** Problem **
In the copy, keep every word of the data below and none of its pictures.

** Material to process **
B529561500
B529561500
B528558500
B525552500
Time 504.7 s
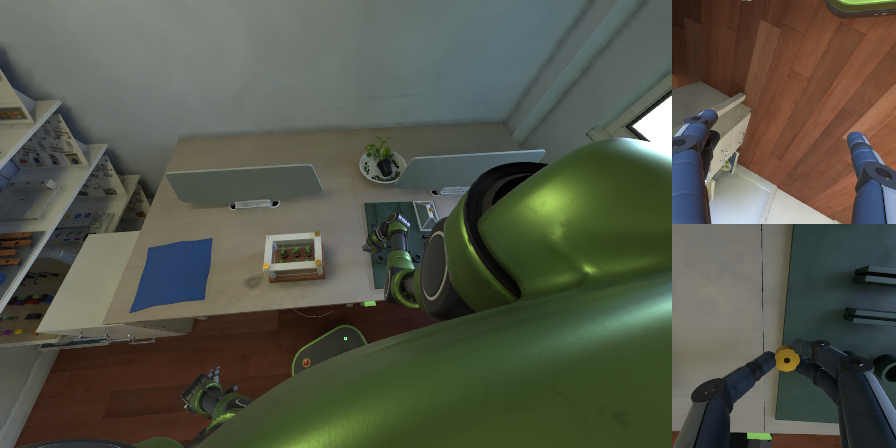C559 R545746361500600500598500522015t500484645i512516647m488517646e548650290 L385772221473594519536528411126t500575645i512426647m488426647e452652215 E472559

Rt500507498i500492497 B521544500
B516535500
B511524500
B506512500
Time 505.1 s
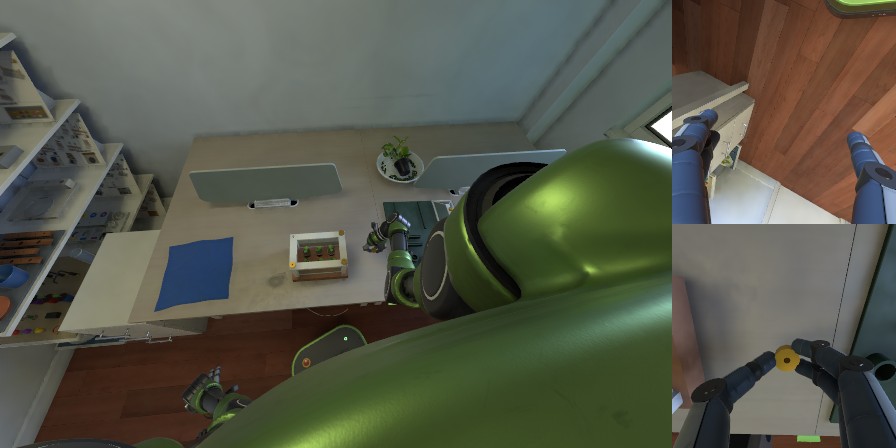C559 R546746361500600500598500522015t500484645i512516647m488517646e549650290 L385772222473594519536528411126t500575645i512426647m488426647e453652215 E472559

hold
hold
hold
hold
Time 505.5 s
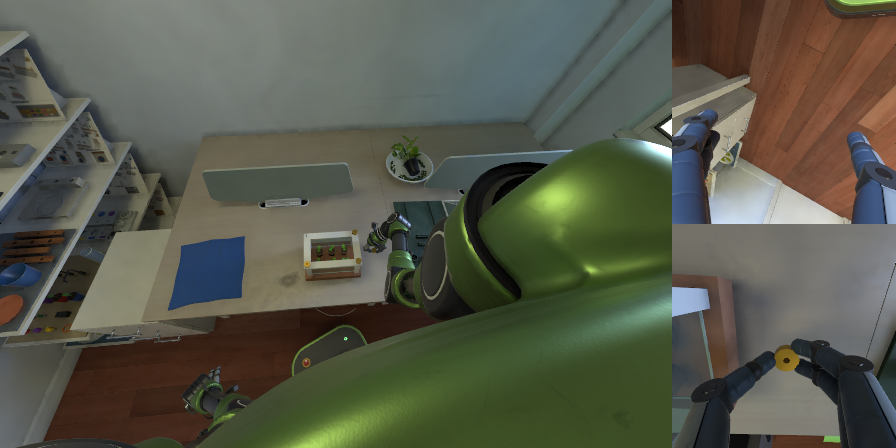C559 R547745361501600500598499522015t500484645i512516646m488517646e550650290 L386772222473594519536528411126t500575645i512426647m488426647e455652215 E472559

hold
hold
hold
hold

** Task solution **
B529561500
B529561500
B528558500
B525552500
Time 504.7 s
C559 R545746361500600500598500522015t500484645i512516647m488517646e548650290 L385772221473594519536528411126t500575645i512426647m488426647e452652215 E472559

Rt500507498i500492497 B521544500
B516535500
B511524500
B506512500
Time 505.1 s
C559 R546746361500600500598500522015t500484645i512516647m488517646e549650290 L385772222473594519536528411126t500575645i512426647m488426647e453652215 E472559

hold
hold
hold
hold
Time 505.5 s
C559 R547745361501600500598499522015t500484645i512516646m488517646e550650290 L386772222473594519536528411126t500575645i512426647m488426647e455652215 E472559

hold
hold
hold
hold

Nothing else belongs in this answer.